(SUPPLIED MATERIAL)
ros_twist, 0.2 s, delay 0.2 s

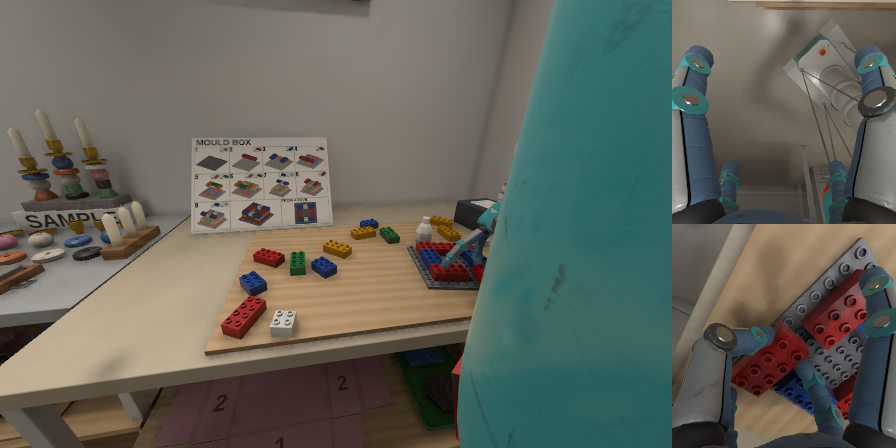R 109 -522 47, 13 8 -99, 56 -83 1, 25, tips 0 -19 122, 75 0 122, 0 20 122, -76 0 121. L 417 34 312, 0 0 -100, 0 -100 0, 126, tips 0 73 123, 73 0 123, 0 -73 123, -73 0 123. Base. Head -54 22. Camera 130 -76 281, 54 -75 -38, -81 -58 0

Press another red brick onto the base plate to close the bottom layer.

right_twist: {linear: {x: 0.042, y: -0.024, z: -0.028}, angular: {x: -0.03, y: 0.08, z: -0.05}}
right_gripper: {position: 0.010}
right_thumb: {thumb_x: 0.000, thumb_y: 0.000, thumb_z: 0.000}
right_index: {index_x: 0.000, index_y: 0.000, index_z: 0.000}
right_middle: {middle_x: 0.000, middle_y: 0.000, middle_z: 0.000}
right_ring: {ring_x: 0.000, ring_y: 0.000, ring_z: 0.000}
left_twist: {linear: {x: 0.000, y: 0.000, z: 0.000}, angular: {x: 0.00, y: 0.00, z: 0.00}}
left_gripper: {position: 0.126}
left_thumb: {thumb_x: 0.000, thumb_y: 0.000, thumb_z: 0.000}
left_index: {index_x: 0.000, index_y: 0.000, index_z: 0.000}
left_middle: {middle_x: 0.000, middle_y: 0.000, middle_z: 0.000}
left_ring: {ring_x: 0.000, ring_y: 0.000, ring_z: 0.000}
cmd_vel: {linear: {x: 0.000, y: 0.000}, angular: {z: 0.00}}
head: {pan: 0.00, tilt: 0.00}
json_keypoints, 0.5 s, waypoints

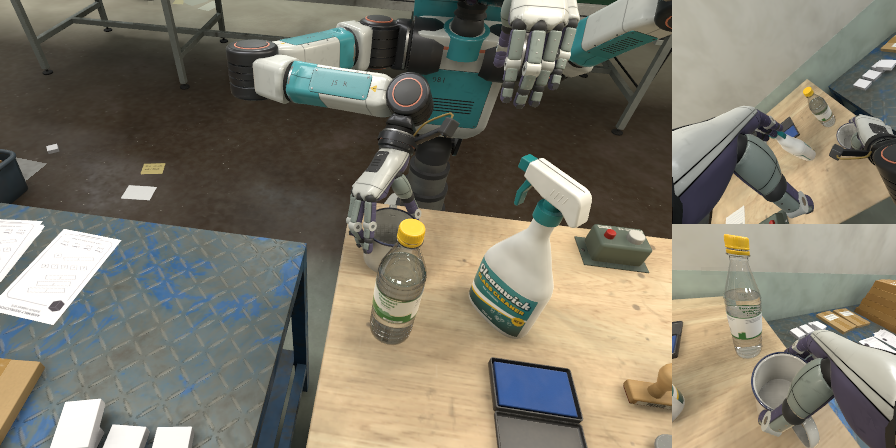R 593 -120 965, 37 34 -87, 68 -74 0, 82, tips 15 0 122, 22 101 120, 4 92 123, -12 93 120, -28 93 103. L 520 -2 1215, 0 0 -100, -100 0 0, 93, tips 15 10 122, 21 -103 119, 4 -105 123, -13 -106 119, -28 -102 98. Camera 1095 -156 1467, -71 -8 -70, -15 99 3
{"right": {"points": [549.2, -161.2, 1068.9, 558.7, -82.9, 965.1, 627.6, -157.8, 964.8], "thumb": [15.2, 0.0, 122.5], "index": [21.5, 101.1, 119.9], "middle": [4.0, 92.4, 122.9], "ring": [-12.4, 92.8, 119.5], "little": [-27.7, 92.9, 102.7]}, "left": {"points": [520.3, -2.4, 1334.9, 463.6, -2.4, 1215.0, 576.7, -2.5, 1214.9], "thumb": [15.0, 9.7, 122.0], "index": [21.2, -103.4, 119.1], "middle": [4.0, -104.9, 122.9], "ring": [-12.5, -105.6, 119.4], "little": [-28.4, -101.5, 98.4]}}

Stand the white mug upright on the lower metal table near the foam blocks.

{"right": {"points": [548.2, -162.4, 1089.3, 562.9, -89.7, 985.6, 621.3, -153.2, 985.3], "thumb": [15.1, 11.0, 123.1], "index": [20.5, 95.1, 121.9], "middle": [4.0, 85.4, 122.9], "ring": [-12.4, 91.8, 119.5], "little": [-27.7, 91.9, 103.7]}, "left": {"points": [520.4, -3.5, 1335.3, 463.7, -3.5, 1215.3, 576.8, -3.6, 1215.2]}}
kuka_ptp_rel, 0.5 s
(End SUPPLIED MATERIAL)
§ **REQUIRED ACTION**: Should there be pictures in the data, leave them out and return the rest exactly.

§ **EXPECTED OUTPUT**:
ros_twist, 0.2 s, delay 0.2 s

R 109 -522 47, 13 8 -99, 56 -83 1, 25, tips 0 -19 122, 75 0 122, 0 20 122, -76 0 121. L 417 34 312, 0 0 -100, 0 -100 0, 126, tips 0 73 123, 73 0 123, 0 -73 123, -73 0 123. Base. Head -54 22. Camera 130 -76 281, 54 -75 -38, -81 -58 0

Press another red brick onto the base plate to close the bottom layer.

right_twist: {linear: {x: 0.042, y: -0.024, z: -0.028}, angular: {x: -0.03, y: 0.08, z: -0.05}}
right_gripper: {position: 0.010}
right_thumb: {thumb_x: 0.000, thumb_y: 0.000, thumb_z: 0.000}
right_index: {index_x: 0.000, index_y: 0.000, index_z: 0.000}
right_middle: {middle_x: 0.000, middle_y: 0.000, middle_z: 0.000}
right_ring: {ring_x: 0.000, ring_y: 0.000, ring_z: 0.000}
left_twist: {linear: {x: 0.000, y: 0.000, z: 0.000}, angular: {x: 0.00, y: 0.00, z: 0.00}}
left_gripper: {position: 0.126}
left_thumb: {thumb_x: 0.000, thumb_y: 0.000, thumb_z: 0.000}
left_index: {index_x: 0.000, index_y: 0.000, index_z: 0.000}
left_middle: {middle_x: 0.000, middle_y: 0.000, middle_z: 0.000}
left_ring: {ring_x: 0.000, ring_y: 0.000, ring_z: 0.000}
cmd_vel: {linear: {x: 0.000, y: 0.000}, angular: {z: 0.00}}
head: {pan: 0.00, tilt: 0.00}
json_keypoints, 0.5 s, waypoints

R 593 -120 965, 37 34 -87, 68 -74 0, 82, tips 15 0 122, 22 101 120, 4 92 123, -12 93 120, -28 93 103. L 520 -2 1215, 0 0 -100, -100 0 0, 93, tips 15 10 122, 21 -103 119, 4 -105 123, -13 -106 119, -28 -102 98. Camera 1095 -156 1467, -71 -8 -70, -15 99 3
{"right": {"points": [549.2, -161.2, 1068.9, 558.7, -82.9, 965.1, 627.6, -157.8, 964.8], "thumb": [15.2, 0.0, 122.5], "index": [21.5, 101.1, 119.9], "middle": [4.0, 92.4, 122.9], "ring": [-12.4, 92.8, 119.5], "little": [-27.7, 92.9, 102.7]}, "left": {"points": [520.3, -2.4, 1334.9, 463.6, -2.4, 1215.0, 576.7, -2.5, 1214.9], "thumb": [15.0, 9.7, 122.0], "index": [21.2, -103.4, 119.1], "middle": [4.0, -104.9, 122.9], "ring": [-12.5, -105.6, 119.4], "little": [-28.4, -101.5, 98.4]}}

Stand the white mug upright on the lower metal table near the foam blocks.

{"right": {"points": [548.2, -162.4, 1089.3, 562.9, -89.7, 985.6, 621.3, -153.2, 985.3], "thumb": [15.1, 11.0, 123.1], "index": [20.5, 95.1, 121.9], "middle": [4.0, 85.4, 122.9], "ring": [-12.4, 91.8, 119.5], "little": [-27.7, 91.9, 103.7]}, "left": {"points": [520.4, -3.5, 1335.3, 463.7, -3.5, 1215.3, 576.8, -3.6, 1215.2]}}
kuka_ptp_rel, 0.5 s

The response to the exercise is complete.